The pace of the steelband is ideal for scaling St George's steep
hills and the long haul to Queens Park for the Pageant, where the mas
bands will parade onstage. On the Esplanade, I hear the heavy tramp
of what sounds like a regiment approaching. It's a troop of Short
Knees, a traditional mas band, their wooden soled sabots beating a
tattoo over the flagstones. Some sport three foot high black top
hats, others favour arab headdress, whitecloth face masks and
multi-coloured swirling robes.
The Pageant features bands like `A Glimpse of the Past' and `Our
Spice Isle Attractions' - with a gorgeous section of market vendors
in floral dresses, spinning parasols . Yet it is `History of Our
Island' that reduces me to tears of laughter. The leader of the band
loses patience with his players, who seem to be having too much fun
offstage. He grabs the mike from a bewildered MC and screams three
times for ` Maurice Bishop' . The ill fated leader of the 1979
Revolution obviously has other priorities and only arrives just
before an invading American tank firing salvoes overhead!

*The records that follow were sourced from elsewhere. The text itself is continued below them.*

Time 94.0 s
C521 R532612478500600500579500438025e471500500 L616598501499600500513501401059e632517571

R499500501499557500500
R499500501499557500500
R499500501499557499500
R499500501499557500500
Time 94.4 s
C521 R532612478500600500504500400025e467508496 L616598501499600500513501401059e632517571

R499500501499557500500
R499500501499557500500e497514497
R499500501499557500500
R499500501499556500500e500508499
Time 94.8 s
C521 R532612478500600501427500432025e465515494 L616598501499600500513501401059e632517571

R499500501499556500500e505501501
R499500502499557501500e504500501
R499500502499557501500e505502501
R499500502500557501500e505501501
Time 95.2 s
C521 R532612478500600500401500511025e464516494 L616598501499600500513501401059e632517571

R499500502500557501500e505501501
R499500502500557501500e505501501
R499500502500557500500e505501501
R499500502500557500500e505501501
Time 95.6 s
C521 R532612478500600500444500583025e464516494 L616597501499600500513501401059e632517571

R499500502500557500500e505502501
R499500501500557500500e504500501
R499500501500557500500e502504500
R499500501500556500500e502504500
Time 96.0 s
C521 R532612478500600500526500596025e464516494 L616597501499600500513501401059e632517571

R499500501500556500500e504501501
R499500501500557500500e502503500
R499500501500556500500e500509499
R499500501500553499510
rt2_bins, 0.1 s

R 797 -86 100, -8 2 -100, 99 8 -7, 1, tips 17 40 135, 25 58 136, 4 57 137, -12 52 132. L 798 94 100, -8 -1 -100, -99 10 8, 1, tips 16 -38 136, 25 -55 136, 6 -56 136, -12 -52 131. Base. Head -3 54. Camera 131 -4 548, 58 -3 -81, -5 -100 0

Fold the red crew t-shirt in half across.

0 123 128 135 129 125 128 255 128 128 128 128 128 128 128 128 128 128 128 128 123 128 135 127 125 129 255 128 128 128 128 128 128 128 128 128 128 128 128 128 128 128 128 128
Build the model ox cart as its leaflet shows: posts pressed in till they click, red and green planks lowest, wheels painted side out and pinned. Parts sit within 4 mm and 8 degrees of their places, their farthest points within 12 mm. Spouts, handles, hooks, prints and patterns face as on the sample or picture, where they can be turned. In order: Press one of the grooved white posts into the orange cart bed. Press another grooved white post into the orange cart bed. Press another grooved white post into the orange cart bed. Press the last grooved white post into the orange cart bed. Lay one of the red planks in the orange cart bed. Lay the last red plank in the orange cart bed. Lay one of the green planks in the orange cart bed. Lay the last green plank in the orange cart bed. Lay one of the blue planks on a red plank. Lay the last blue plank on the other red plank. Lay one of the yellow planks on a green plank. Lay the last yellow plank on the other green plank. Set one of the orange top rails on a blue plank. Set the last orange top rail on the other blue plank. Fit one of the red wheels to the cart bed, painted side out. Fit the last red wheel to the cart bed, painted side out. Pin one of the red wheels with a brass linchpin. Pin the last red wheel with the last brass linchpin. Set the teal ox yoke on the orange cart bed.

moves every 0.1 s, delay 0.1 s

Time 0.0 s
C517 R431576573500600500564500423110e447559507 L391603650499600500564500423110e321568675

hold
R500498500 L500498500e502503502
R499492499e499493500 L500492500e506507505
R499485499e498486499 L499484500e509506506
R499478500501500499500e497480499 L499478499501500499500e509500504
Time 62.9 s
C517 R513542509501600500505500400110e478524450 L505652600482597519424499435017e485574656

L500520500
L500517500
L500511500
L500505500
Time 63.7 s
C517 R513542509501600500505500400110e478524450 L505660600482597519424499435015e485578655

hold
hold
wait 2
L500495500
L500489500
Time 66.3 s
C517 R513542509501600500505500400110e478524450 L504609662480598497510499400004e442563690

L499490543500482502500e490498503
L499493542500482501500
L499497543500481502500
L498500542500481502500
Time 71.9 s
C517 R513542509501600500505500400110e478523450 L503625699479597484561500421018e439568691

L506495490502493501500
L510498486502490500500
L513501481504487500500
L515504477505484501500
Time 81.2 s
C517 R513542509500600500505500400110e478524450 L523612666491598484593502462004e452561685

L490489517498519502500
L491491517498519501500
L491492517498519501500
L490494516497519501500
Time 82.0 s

Nightfall finds me back in St George's and after some prompting from my Grenadian friend who wants to see `How Trinis get on for Carnival' I'm wining down the road to Inspector's `Madness', this year's Roadmarch. Unaccountably many hours later I find myself on top of a bank of blasting speakers, riding a truck round the Carenage. Below on the road my friend nods in approval. Yes I do have some Trini blood in me and it's bacchanal time!